AWESOME Read Jan. 9 2015

By Lori Gaudette - Published on Amazon.com

 What an awesome read! I love baseball and knew very little about American Politics - I learned a lot while being highly entertained through the flow of this story. I could not put the book down - from page 1 until the end, I was caught up in a story that showed great characters with personalities and lives intermingling with a surprise ending! Loved the book and hope to read more from this author.

 

Just like when this one arrived a couple of weeks ago:

5.0 out of 5 stars

When will Christopher Clark release his next thriller? Dec 26 2014

By Mike King

Format:Kindle Edition

Should one read a book on Christmas day? There are many subjects covered with skill and knowledge which kept me at the book until finished, in one sitting. I believe this story has something for everyone and two family members are anxious to get it.
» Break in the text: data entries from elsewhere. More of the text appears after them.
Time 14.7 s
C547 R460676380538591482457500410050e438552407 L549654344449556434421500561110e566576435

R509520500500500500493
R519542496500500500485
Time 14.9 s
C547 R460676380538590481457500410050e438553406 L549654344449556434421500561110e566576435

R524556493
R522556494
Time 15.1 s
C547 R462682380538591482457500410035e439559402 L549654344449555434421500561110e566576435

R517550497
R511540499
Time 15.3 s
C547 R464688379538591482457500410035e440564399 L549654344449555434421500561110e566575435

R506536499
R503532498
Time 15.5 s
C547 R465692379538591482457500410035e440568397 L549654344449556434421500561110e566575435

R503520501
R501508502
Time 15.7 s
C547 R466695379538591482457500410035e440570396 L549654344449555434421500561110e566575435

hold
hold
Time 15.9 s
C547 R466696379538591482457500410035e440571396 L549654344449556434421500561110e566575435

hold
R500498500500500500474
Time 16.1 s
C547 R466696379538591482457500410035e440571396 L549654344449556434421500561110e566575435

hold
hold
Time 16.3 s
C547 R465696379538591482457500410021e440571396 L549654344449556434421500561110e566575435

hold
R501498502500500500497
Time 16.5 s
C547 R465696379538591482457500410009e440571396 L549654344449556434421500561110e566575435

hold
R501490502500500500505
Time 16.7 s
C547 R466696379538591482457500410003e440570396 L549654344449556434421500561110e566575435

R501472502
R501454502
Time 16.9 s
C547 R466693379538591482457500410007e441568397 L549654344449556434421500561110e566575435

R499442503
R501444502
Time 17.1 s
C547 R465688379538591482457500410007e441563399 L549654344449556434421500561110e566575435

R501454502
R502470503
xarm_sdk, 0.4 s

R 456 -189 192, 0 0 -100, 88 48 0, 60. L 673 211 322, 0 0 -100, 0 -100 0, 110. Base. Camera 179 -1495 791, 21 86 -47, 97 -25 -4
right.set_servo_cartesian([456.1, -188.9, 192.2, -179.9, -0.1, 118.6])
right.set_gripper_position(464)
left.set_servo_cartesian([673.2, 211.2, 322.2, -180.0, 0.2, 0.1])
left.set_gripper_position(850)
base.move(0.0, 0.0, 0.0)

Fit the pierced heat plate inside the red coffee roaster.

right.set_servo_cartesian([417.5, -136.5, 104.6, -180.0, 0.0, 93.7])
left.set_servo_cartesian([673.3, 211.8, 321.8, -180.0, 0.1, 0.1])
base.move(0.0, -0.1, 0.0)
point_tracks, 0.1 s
Christopher has the correct set of skills to keep any reader anxious to get to the next chapter and hopefully future books with some of the same characters. Can't imagine a much better first book. Well done Mr. Clark.

 

Of course, it’s self-serving to write a blog and quote people who love my book, but guess what? If you want to sell the book you’ve spent a year or more writing, designing and editing, you’ve got to be a little self-serving. So bear with me while I mention one more review that was very encouraging:

5.0 out of 5 stars

Pulling Strings captured my attention from the first pages until ... Dec 20 2014

 By Chris Constantine - Published on Amazon.com

Format:Kindle Edition

Pulling Strings captured my attention from the first pages until its riveting conclusion. For fans of political intrigue, Clark deftly weaves a story of 'curveballs' that had me flipping pages eagerly. Each character overcomes multiple obstacles to ensure a brighter future, whether it be in the high stakes game of American politics or the climb up the proverbial ladder for an up and coming Major League Baseball prospect. Clark offered a glimpse into both worlds that was refreshing for even the most seasoned political or baseball follower. Give this book every opportunity to capture your fascination. For a first time novel writer, Clark will want to pursue this avenue in the future because his future is a bright one.

There you have it, a few reviews of my novel. I’ll close with two points.

You can read the first several chapters of Pulling Strings right here on my website to see if it appeals to you.

And if you read a book, any book, you like, you can be sure the author would love to receive a review, posted wherever you bought the book.